The MRI data were acquired on a 3T Siemens TIM Trio, and include a 1\(\times\)1\(\times\)1mm \(T_1\)-weighted structural MRI (sMRI) as well as a large number of 3\(\times\)3\(\times\)\(\sim\)4mm \(T^*_2\)-weighted functional MRI (fMRI) EPI volumes acquired during 9 runs of the same task (performed by same subjects with different set of stimuli on a separate visit). (The FTP site also contains ME-FLASH data from the same subjects, plus DWI data from a subset, which could be used for improved head modelling for example, but these are not used here.) For full description of the data and paradigm, see Wakeman and Henson (2015).

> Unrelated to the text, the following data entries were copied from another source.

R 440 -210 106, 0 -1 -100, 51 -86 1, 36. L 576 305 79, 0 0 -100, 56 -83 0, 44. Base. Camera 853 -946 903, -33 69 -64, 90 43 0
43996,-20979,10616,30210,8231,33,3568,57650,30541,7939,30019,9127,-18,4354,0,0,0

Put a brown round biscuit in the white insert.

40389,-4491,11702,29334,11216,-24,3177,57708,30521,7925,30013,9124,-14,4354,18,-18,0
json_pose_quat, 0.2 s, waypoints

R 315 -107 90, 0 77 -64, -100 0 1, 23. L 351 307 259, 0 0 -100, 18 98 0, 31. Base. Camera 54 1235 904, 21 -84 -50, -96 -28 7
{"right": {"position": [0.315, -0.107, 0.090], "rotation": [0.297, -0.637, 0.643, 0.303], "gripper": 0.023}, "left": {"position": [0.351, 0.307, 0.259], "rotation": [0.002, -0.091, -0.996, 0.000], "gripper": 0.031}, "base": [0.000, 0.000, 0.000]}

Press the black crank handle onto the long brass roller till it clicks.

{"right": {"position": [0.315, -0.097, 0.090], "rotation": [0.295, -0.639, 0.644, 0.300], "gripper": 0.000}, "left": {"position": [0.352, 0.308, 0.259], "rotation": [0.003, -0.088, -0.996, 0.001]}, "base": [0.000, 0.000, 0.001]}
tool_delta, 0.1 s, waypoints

Versions of the SPM12 batch job files and scripts used in this tutorial can be found here:

Note

It should be noted that the pipeline described below is just one possible sequence of processing steps, designed to illustrate some of the options available in SPM12. It is not necessarily the optimal preprocessing sequence, which really depends on the question being asked of the data.

Getting Started

Download the data from above FTP site. There are over 100GB of data in total, so you can start by just downloading one subject (e.g, Subject 15 that is used in the first demo below), and perhaps just their MEEG sub-directory initially (though you will need the T1 and BOLD sub-directories later)[^3]. Within the MEEG sub-directory, you will need all the MaxFiltered files (run_0[1-6]_sss.fif), the bad_channels.mat file and the Trials sub-directory. It will be much easier if you maintain this directory structure for your copy of the data.

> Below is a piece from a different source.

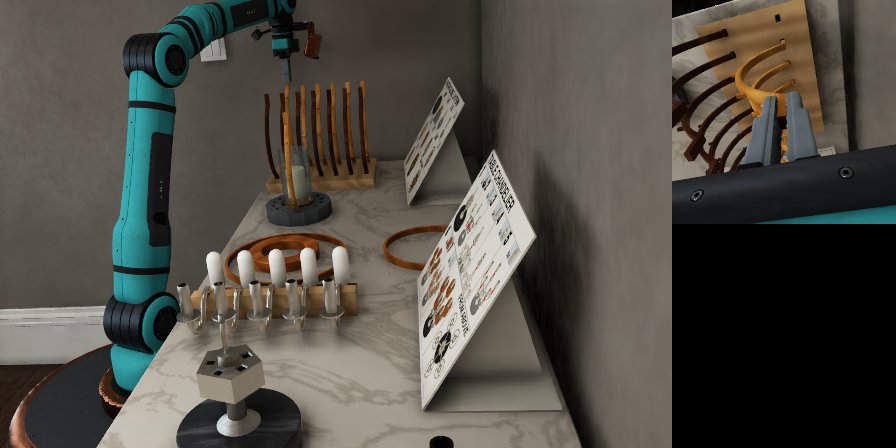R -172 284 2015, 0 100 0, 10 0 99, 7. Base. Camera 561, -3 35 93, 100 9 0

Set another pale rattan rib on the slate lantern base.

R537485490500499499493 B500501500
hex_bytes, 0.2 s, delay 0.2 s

Open SPM12 and ensure it is set to the EEG modality. To do this, type spm eeg into the MATLAB command window. For this to work, SPM12 root folder must be in your MATLAB path.

Open the batch editor window by pressing Batch from the SPM Menu window. This opens the window shown below.

Screenshot of the Batch Editor. The Module List, Current Module Window and Current Item Windows are identified. The cursor highlights how to save the pipeline as a batch and script.